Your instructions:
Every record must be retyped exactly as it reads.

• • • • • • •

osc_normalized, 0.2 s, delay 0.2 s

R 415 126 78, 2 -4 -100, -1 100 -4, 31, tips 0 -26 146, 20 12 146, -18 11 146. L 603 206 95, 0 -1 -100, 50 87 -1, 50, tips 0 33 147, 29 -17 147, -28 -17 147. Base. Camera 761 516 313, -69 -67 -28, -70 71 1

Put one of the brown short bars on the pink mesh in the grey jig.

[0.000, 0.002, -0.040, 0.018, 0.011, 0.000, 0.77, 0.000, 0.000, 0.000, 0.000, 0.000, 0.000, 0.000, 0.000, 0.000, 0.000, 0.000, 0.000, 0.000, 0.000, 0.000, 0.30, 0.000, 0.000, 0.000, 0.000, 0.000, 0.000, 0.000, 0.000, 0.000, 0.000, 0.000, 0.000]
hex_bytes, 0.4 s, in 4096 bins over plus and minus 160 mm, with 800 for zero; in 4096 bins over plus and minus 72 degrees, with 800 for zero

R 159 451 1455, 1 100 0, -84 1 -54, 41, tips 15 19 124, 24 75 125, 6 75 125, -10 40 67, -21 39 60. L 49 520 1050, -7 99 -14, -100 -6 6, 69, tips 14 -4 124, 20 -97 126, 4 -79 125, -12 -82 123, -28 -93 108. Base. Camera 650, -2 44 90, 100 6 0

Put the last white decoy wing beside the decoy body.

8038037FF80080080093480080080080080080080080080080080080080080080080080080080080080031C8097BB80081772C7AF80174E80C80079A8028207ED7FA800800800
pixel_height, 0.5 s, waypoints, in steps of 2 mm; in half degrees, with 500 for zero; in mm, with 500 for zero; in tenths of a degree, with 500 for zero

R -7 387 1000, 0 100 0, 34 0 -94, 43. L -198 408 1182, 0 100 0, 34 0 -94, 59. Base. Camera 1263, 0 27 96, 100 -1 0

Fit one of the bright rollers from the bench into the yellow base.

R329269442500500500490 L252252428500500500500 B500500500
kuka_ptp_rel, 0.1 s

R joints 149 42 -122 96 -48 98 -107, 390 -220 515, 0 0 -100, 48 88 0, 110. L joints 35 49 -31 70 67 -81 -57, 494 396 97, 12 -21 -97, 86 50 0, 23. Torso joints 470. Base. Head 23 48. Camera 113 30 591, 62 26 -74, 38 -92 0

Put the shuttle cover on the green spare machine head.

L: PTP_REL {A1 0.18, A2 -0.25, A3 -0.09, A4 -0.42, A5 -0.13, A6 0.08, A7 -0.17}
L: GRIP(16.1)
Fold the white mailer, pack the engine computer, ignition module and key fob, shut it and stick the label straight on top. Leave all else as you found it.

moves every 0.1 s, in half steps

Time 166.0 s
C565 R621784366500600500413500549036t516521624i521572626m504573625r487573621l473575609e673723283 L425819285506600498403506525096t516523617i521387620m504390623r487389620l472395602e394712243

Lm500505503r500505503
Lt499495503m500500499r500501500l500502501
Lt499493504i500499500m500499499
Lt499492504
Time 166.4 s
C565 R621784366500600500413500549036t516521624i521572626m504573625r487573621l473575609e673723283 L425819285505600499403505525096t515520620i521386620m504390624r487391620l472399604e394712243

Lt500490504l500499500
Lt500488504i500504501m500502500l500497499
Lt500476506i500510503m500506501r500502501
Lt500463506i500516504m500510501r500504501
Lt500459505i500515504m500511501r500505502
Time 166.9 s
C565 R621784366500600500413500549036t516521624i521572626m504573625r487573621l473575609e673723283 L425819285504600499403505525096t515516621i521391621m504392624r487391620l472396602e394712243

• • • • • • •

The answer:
osc_normalized, 0.2 s, delay 0.2 s

R 415 126 78, 2 -4 -100, -1 100 -4, 31, tips 0 -26 146, 20 12 146, -18 11 146. L 603 206 95, 0 -1 -100, 50 87 -1, 50, tips 0 33 147, 29 -17 147, -28 -17 147. Base. Camera 761 516 313, -69 -67 -28, -70 71 1

Put one of the brown short bars on the pink mesh in the grey jig.

[0.000, 0.002, -0.040, 0.018, 0.011, 0.000, 0.77, 0.000, 0.000, 0.000, 0.000, 0.000, 0.000, 0.000, 0.000, 0.000, 0.000, 0.000, 0.000, 0.000, 0.000, 0.000, 0.30, 0.000, 0.000, 0.000, 0.000, 0.000, 0.000, 0.000, 0.000, 0.000, 0.000, 0.000, 0.000]
hex_bytes, 0.4 s, in 4096 bins over plus and minus 160 mm, with 800 for zero; in 4096 bins over plus and minus 72 degrees, with 800 for zero

R 159 451 1455, 1 100 0, -84 1 -54, 41, tips 15 19 124, 24 75 125, 6 75 125, -10 40 67, -21 39 60. L 49 520 1050, -7 99 -14, -100 -6 6, 69, tips 14 -4 124, 20 -97 126, 4 -79 125, -12 -82 123, -28 -93 108. Base. Camera 650, -2 44 90, 100 6 0

Put the last white decoy wing beside the decoy body.

8038037FF80080080093480080080080080080080080080080080080080080080080080080080080080031C8097BB80081772C7AF80174E80C80079A8028207ED7FA800800800
pixel_height, 0.5 s, waypoints, in steps of 2 mm; in half degrees, with 500 for zero; in mm, with 500 for zero; in tenths of a degree, with 500 for zero

R -7 387 1000, 0 100 0, 34 0 -94, 43. L -198 408 1182, 0 100 0, 34 0 -94, 59. Base. Camera 1263, 0 27 96, 100 -1 0

Fit one of the bright rollers from the bench into the yellow base.

R329269442500500500490 L252252428500500500500 B500500500
kuka_ptp_rel, 0.1 s

R joints 149 42 -122 96 -48 98 -107, 390 -220 515, 0 0 -100, 48 88 0, 110. L joints 35 49 -31 70 67 -81 -57, 494 396 97, 12 -21 -97, 86 50 0, 23. Torso joints 470. Base. Head 23 48. Camera 113 30 591, 62 26 -74, 38 -92 0

Put the shuttle cover on the green spare machine head.

L: PTP_REL {A1 0.18, A2 -0.25, A3 -0.09, A4 -0.42, A5 -0.13, A6 0.08, A7 -0.17}
L: GRIP(16.1)
Fold the white mailer, pack the engine computer, ignition module and key fob, shut it and stick the label straight on top. Leave all else as you found it.

moves every 0.1 s, in half steps

Time 166.0 s
C565 R621784366500600500413500549036t516521624i521572626m504573625r487573621l473575609e673723283 L425819285506600498403506525096t516523617i521387620m504390623r487389620l472395602e394712243

Lm500505503r500505503
Lt499495503m500500499r500501500l500502501
Lt499493504i500499500m500499499
Lt499492504
Time 166.4 s
C565 R621784366500600500413500549036t516521624i521572626m504573625r487573621l473575609e673723283 L425819285505600499403505525096t515520620i521386620m504390624r487391620l472399604e394712243

Lt500490504l500499500
Lt500488504i500504501m500502500l500497499
Lt500476506i500510503m500506501r500502501
Lt500463506i500516504m500510501r500504501
Lt500459505i500515504m500511501r500505502
Time 166.9 s
C565 R621784366500600500413500549036t516521624i521572626m504573625r487573621l473575609e673723283 L425819285504600499403505525096t515516621i521391621m504392624r487391620l472396602e394712243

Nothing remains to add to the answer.